彼が会社を出たのを見計らって、僕は体調不良のふりをして会社を抜けた。半ば強引ではあったが、僕にはこのチャンスをものにする義務があった。やや遅れて会社を出たが、彼の後を追う日々を繰り返した賜物で、すぐに彼に追いつくことができた。彼は外食をしない昼休みのように、会社を出てそのまま散歩に興じていた。
彼は大きなリュックサックを持っていた。ただその中身はほとんど何も入っていないようで、歩くたびに力なく揺れ、重厚感はまったくなかった。否応にも黒いビニール袋のことが思い出され、僕は唾を飲み込んだ。いつにもまして、彼にバレぬ細心の注意を払った。
ふいに彼が立ち止まった。知らぬ会社の植え込みの前で、彼は周囲をうかがうようなそぶりを見せた。僕は慌てて物陰に隠れる。後ろから歩いてきたサラリーマンにぶつかりそうになったが、かまっている余裕はなかった。
同僚は歩いてきたサラリーマンが過ぎ去るのを待った。明らかに、誰もいない瞬間を待っているようだった。人の歩くのが妙に遅く感じられ、暑さも相まって頬を汗が垂れていくのがわかった。
次の瞬間には、彼の姿はなくなっていた。瞬きもしていないはずなのに、僕には彼が消えた理由が理解できなかった。風景は何事もなかったかのように動き出して、僕はやや取り残されたような寂しさを感じる。心の奥底がむず痒く、力及ばぬ事象に体皮がそばだっているのを感じた。
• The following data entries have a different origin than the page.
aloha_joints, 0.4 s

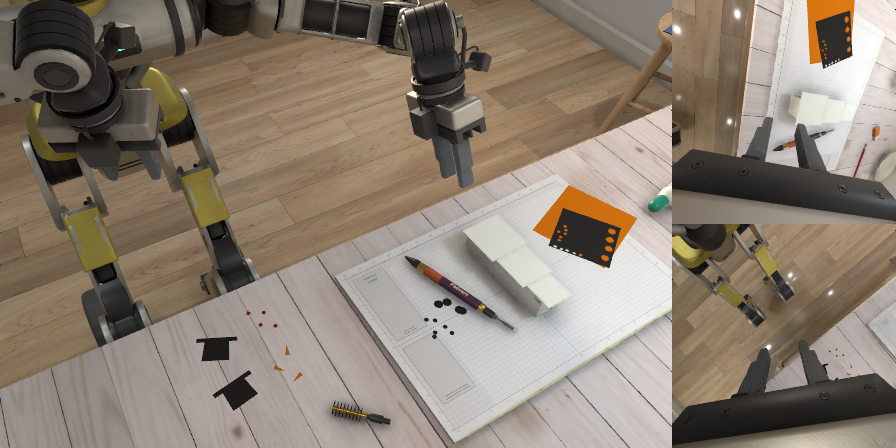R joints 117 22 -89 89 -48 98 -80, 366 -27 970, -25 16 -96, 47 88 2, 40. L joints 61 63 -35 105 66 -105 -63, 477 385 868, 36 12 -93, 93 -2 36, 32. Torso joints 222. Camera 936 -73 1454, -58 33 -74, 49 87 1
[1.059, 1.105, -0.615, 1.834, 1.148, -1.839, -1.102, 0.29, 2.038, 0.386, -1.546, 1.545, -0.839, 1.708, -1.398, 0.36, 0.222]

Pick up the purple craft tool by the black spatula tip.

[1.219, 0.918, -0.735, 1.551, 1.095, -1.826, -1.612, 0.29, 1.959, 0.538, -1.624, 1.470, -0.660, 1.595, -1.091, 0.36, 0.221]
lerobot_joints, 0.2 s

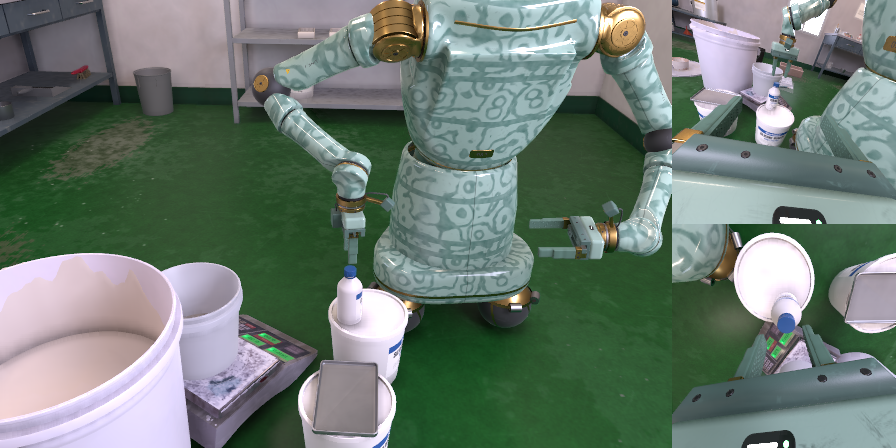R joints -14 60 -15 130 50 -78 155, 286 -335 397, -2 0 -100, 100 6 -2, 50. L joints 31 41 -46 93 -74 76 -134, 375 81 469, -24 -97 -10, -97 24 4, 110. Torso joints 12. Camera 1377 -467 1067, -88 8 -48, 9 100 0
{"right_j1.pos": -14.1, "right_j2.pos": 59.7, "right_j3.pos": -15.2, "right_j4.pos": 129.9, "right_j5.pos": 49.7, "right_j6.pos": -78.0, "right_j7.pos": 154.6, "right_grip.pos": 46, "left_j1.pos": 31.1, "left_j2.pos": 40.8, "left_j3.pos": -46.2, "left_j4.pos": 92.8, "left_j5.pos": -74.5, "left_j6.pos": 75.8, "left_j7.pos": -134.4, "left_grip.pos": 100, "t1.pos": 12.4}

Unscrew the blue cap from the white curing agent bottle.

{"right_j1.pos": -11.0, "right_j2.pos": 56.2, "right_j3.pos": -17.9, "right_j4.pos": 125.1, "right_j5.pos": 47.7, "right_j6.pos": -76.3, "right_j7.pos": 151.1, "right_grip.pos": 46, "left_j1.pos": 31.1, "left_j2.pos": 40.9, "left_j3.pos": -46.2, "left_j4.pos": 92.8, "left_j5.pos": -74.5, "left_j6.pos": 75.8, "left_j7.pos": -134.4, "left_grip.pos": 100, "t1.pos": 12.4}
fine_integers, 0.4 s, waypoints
僕は彼がいたはずの場所に足を向けた。そこで、植え込みのところに小さな切れ込みが入っているのを見つけた。
切れ込みに手を当てると、僕は山の中にいた。鳥の鳴く声が聞こえ、安心感を覚えた。奥深い森の中だった。やや傾斜がついてはいるが、人が歩いたような道があったので、文明の外にはじき出されたような疎外感は感じずに済んだ。
起きた事に対して、冷静でいられる自分を発見した。直前に人が消えるような現象を目撃していたのも相まって、自分の身に何が起きたのか、脳にはまだ届いていないが、体は理解しているようだった。この山道を登った先に彼がいる予感があった。生き物の気配があって、それを心の拠り所にした。山登りは経験がない。ただ子供のころに雑木林で遊んだ記憶を掘り出し、落ちぬように、足を滑らせぬように斜面に体を寄せて、前傾姿勢で足を動かした。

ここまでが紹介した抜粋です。